DESCRIPTION OF SYMBOLS 1 ... Long material length measuring apparatus, 11 ... 1st sensor, 11a ... Laser light emission part, 11b ... Laser light-receiving part, 21 ... Guide means, 211 ... Upstream guide roller, 213 ... Downstream guide roller, 215 ... Upstream Side slider, 217 ... Upper long screw, 219 ... Reduction gear, 221 ... Upstream bracket, 223 ... Upstream servo motor, 225 ... Upstream support base, 227 ... Upstream base, 229 ... Upstream center screw, 231 ... Upstream block, 233 ... hex head, 235 ... oscillating arm, 237 ... fulcrum, 239 ... female screw block, 241 ... downstream long screw, 243 ... reduction gear, 245 ... downstream bracket, 247 ... downstream servomotor 249 ... Support bracket, 250 ... Downstream support base, 251 ... Downstream base, 253 ... Downstream center screw, 257 ... Hex head, 31 ... Movement amount Measuring means 33 ... Lower unit, 331 ... Lower unit body, 333 ... Measuring roller, 335 ... Lower rotating shaft, 337 ... Lower bearing, 339 ... Rotary encoder, 341 ... Coupling, 35 ... Upper unit, 351 ... Upper unit body 353, auxiliary roller, 357, upper rotary shaft, 359, upper bearing, 37, air cylinder unit, 371, air cylinder, 373, air cylinder bracket, 375, rod, 377, joint, 379, long bolt, 381 ... stopper , 383 ... Upper compression spring, 41 ... Second sensor, 51 ... Sensor for measuring roller operation, 61 ... Calculation means, 100 ... Cutting device, C ... Conveyance path, P ... Long material

Claims (11)

First and second sensors arranged on the upstream side and downstream side of the long material conveyance path to detect the presence or absence of the long material, and a predetermined time set between these first and second sensors A moving amount measuring means for measuring the moving amount of the long material in the inside,
A long material length measuring device comprising guide means for guiding the moving amount measuring means in the vicinity of the upstream side while suppressing vibration of the long material.
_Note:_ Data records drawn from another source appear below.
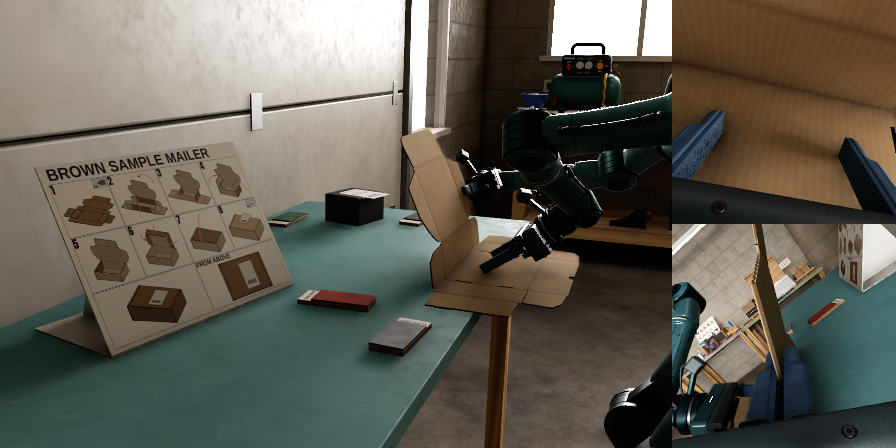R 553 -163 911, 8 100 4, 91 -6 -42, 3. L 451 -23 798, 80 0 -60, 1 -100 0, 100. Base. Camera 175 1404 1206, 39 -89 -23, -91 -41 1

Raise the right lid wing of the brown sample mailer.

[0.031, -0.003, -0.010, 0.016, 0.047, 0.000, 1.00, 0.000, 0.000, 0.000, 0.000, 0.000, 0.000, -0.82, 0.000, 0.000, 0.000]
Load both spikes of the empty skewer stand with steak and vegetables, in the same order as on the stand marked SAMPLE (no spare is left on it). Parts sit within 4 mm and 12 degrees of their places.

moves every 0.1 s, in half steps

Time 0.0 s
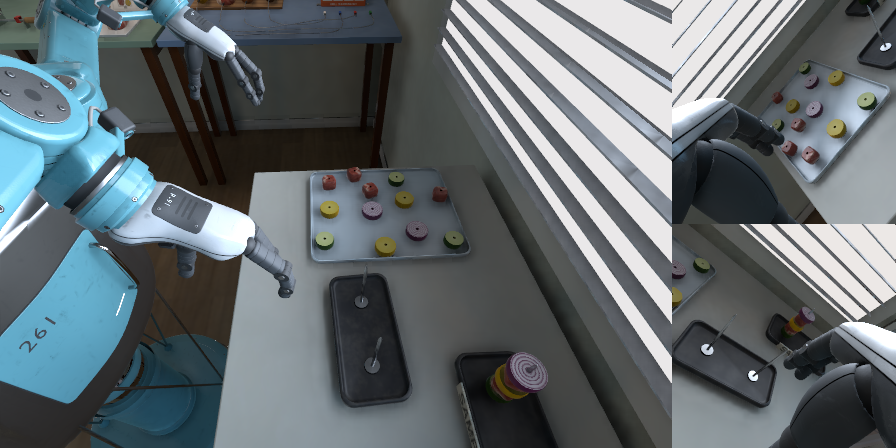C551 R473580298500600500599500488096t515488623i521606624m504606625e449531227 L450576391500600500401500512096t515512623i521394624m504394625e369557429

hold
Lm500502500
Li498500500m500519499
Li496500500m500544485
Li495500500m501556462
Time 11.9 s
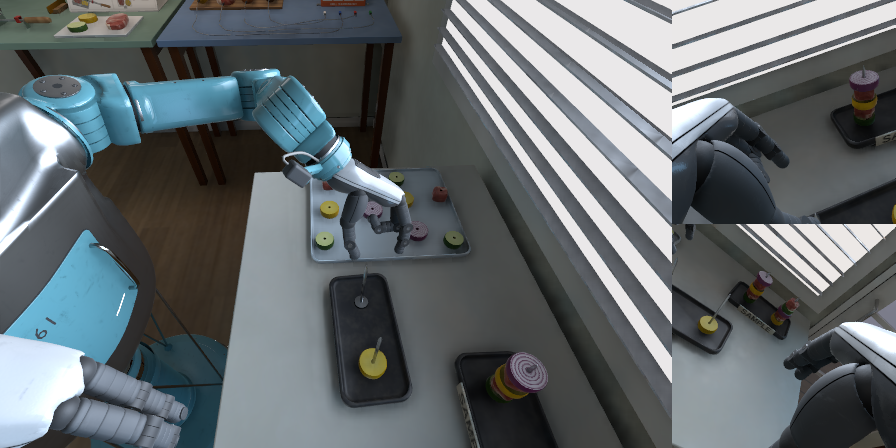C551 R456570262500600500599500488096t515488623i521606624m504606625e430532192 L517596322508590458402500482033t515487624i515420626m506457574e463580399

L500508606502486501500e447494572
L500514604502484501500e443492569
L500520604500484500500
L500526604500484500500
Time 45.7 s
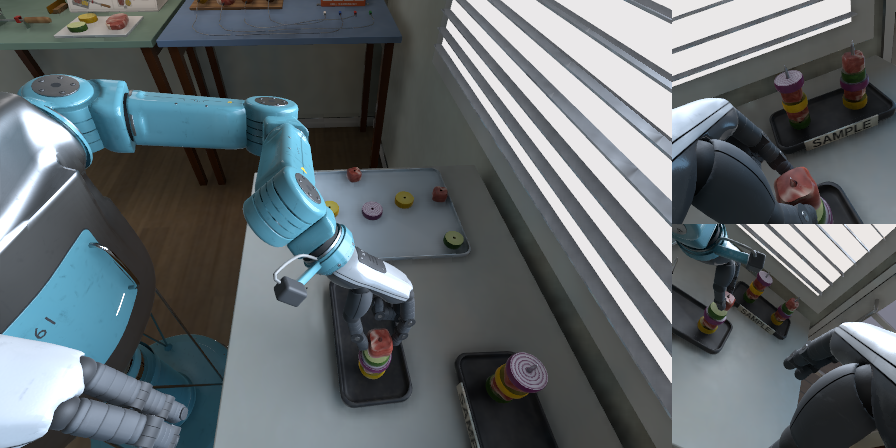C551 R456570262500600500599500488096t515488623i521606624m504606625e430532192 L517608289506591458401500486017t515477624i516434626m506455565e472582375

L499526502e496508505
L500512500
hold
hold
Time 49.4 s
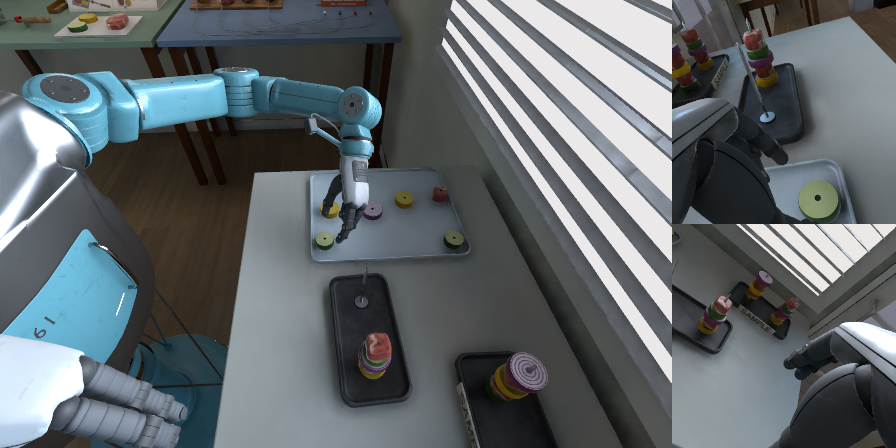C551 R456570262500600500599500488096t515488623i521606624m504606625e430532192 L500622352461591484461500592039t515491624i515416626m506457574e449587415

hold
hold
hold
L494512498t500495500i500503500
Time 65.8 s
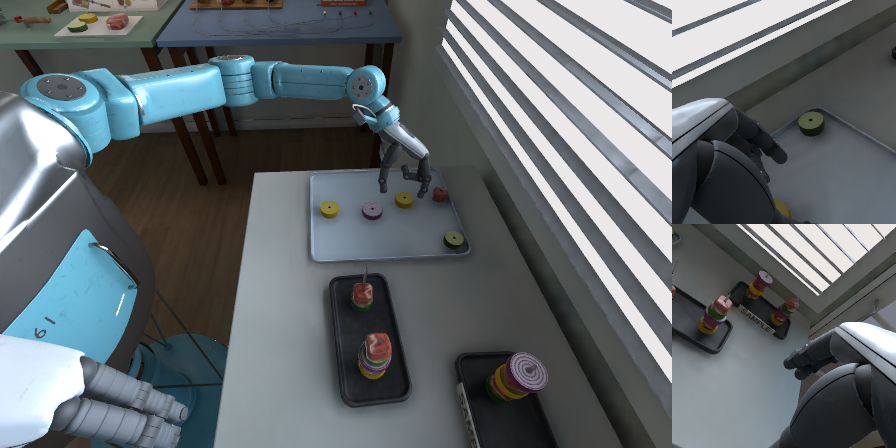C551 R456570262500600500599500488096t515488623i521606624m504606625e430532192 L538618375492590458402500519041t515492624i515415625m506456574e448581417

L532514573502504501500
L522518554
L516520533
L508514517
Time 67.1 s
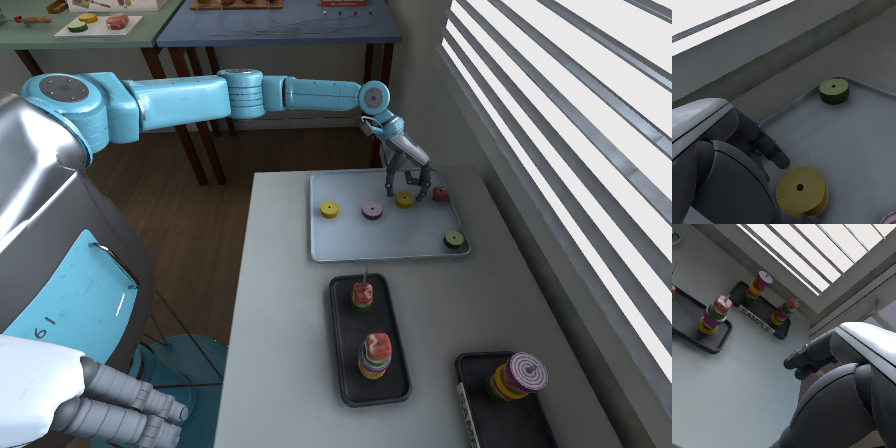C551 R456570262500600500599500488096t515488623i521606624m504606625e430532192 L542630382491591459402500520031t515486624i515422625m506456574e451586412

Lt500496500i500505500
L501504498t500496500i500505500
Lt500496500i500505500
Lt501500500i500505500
The long material length measuring device according to claim 1,
The long material length measuring device, wherein the predetermined time is a time from when the second sensor detects the leading edge of the long material to when the first sensor detects the trailing edge of the long material. . The long material length measuring device according to claim 1 or 2,
The said guide means is a long material length measuring apparatus provided with the guide roller which contacts from the both sides of the width direction of the said long material. It is a long material length measuring device according to any one of claims 1 to 3,
Two sets of the guide rollers are provided, and the first set of guide rollers and the second set of guide rollers are in contact with the long material at different timings. It is a long material length measuring device according to any one of claims 1 to 4,
The guide roller is a long material length measuring device that comes into contact with the long material when at least the movement amount measuring unit measures the movement amount of the long material. It is a long material length measuring device according to any one of claims 1 to 5,
The moving amount measuring means includes a measurement roller that rotates in contact with the long material, and a long material that includes an auxiliary roller that is disposed so as to sandwich the long material between the measurement roller. Long measuring device. It is a long material length measuring device according to any one of claims 1 to 6,
The moving amount measuring unit is a long material length measuring device including a rotary encoder that counts the number of rotations of the measuring roller. It is a long material length measuring device according to any one of claims 1 to 7,
A long material length measuring device further comprising an actuator for bringing the auxiliary roller close to and away from the measuring roller. It is a long material length measuring device according to any one of claims 1 to 8,
The measurement roller and the auxiliary roller are supported by a predetermined rail extending in the vertical direction, and are capable of moving in the vertical direction when measuring the movement amount of the long material. It is a long material length measuring device according to any one of claims 1 to 9,
A long material length measuring apparatus comprising another guide means in the vicinity of the downstream side of the movement amount measuring means. It is the long material length measuring device according to any one of claims 1 to 10,
Computation means for calculating the length of the long material based on the distance D between the first sensor and the second sensor and the movement amount X from the movement amount measurement means, further comprising: An error coefficient proportional to the measured movement amount X, which is obtained by an averaging process of an error with respect to the movement amount X, and an error E independent of the movement amount X, and the long material. A long material length measuring device having a calculation function for calculating the length L by a mathematical formula of L = D + M × X + E.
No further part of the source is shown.